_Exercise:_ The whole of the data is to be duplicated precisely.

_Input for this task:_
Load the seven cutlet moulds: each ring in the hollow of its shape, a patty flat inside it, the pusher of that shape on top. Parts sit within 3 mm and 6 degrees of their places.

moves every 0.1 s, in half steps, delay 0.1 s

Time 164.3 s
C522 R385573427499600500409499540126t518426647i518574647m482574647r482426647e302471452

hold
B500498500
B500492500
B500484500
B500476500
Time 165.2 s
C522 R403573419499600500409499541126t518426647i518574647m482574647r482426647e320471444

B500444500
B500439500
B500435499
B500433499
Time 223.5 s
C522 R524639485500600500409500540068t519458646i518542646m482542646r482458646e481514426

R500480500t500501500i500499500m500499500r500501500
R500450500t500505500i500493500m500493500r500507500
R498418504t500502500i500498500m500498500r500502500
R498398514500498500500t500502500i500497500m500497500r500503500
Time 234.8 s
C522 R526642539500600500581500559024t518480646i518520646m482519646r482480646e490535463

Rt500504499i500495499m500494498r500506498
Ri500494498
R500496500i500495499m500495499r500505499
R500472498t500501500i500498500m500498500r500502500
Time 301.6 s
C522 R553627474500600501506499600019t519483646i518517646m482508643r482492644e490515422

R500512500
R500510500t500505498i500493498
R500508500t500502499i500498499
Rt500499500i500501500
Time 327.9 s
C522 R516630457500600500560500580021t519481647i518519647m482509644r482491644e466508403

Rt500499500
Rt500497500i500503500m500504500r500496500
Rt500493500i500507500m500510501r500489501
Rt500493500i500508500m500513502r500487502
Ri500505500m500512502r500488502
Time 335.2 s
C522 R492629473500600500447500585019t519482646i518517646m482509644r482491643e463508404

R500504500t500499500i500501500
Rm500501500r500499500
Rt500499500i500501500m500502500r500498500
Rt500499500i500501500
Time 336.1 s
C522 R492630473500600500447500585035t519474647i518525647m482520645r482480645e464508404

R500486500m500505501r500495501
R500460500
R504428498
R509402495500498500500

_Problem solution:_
Load the seven cutlet moulds: each ring in the hollow of its shape, a patty flat inside it, the pusher of that shape on top. Parts sit within 3 mm and 6 degrees of their places.

moves every 0.1 s, in half steps, delay 0.1 s

Time 164.3 s
C522 R385573427499600500409499540126t518426647i518574647m482574647r482426647e302471452

hold
B500498500
B500492500
B500484500
B500476500
Time 165.2 s
C522 R403573419499600500409499541126t518426647i518574647m482574647r482426647e320471444

B500444500
B500439500
B500435499
B500433499
Time 223.5 s
C522 R524639485500600500409500540068t519458646i518542646m482542646r482458646e481514426

R500480500t500501500i500499500m500499500r500501500
R500450500t500505500i500493500m500493500r500507500
R498418504t500502500i500498500m500498500r500502500
R498398514500498500500t500502500i500497500m500497500r500503500
Time 234.8 s
C522 R526642539500600500581500559024t518480646i518520646m482519646r482480646e490535463

Rt500504499i500495499m500494498r500506498
Ri500494498
R500496500i500495499m500495499r500505499
R500472498t500501500i500498500m500498500r500502500
Time 301.6 s
C522 R553627474500600501506499600019t519483646i518517646m482508643r482492644e490515422

R500512500
R500510500t500505498i500493498
R500508500t500502499i500498499
Rt500499500i500501500
Time 327.9 s
C522 R516630457500600500560500580021t519481647i518519647m482509644r482491644e466508403

Rt500499500
Rt500497500i500503500m500504500r500496500
Rt500493500i500507500m500510501r500489501
Rt500493500i500508500m500513502r500487502
Ri500505500m500512502r500488502
Time 335.2 s
C522 R492629473500600500447500585019t519482646i518517646m482509644r482491643e463508404

R500504500t500499500i500501500
Rm500501500r500499500
Rt500499500i500501500m500502500r500498500
Rt500499500i500501500
Time 336.1 s
C522 R492630473500600500447500585035t519474647i518525647m482520645r482480645e464508404

R500486500m500505501r500495501
R500460500
R504428498
R509402495500498500500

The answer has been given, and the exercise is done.